In late 2018, The British Government Communications Headquarters (GCHQ) published an essay on Lawfare outlining its principles for “exceptional” or “lawful” access[1] to encrypted information, alongside a proposed use case – the “ghost proposal”. The GCHQ proposal would add a silent (or ghost) user to end-to-end encrypted messaging services, such as WhatsApp, and allow the government to listen in to ongoing encrypted conversations secretly for law enforcement or national security purposes. The Internet Society is pleased to add its name to an open letter outlining the dangers that this proposal, and techniques like it, pose to the Internet and to users everywhere.
All exceptional or lawful access proposals put users, the economy, the services we depend on and the Internet itself at greater risk to security threats. GCHQ’s “ghost proposal” is no exception.
As stated in the open letter, the ghost proposal would
“introduce potential unintentional vulnerabilities, and increase risks that communications systems could be abused or misused … [and] mean that users cannot trust that their communications are secure.”
Protected communications are a matter of security. Whether they are used to keep critical infrastructure running, safeguard our financial information, or keep personal information from those who would use it to do us harm, protected communications keep us all safe. All of these rely on encryption and other digital security tools.
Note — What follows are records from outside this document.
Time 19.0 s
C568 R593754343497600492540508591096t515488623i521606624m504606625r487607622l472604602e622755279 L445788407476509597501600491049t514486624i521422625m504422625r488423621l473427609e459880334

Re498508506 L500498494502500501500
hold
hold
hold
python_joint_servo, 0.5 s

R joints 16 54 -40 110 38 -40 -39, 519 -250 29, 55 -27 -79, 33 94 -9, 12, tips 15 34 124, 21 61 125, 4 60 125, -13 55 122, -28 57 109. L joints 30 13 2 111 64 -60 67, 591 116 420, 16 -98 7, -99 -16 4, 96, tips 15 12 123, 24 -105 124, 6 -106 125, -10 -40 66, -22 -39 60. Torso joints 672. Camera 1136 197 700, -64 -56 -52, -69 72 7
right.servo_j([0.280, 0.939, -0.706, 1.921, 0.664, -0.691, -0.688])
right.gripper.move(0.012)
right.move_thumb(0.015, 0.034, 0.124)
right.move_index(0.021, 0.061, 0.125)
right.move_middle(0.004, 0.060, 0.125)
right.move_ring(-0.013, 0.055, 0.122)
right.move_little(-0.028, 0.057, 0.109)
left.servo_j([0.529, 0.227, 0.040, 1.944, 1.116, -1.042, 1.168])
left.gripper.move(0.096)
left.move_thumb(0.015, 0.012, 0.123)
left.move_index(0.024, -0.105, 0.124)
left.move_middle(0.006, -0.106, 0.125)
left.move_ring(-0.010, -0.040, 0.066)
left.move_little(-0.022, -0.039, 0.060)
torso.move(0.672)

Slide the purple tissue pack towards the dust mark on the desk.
The Internet Society is proud to add its voice to a diverse group of stakeholders from civil society, industry and academia calling on GCHQ to abandon the ghost proposal and avoid any alternate approaches that would similarly threaten digital security and human rights.
We must strengthen, not weaken encryption. By whatever name, any point of entry to a secure service is a weakness.
[1]Generally, when people speak of lawful or exceptional access they refer to some means of allowing law enforcement the ability to lawfully access the content of encrypted communications and encrypted data in an unencrypted form. For example, by asking companies to have the technical ability to access encrypted content.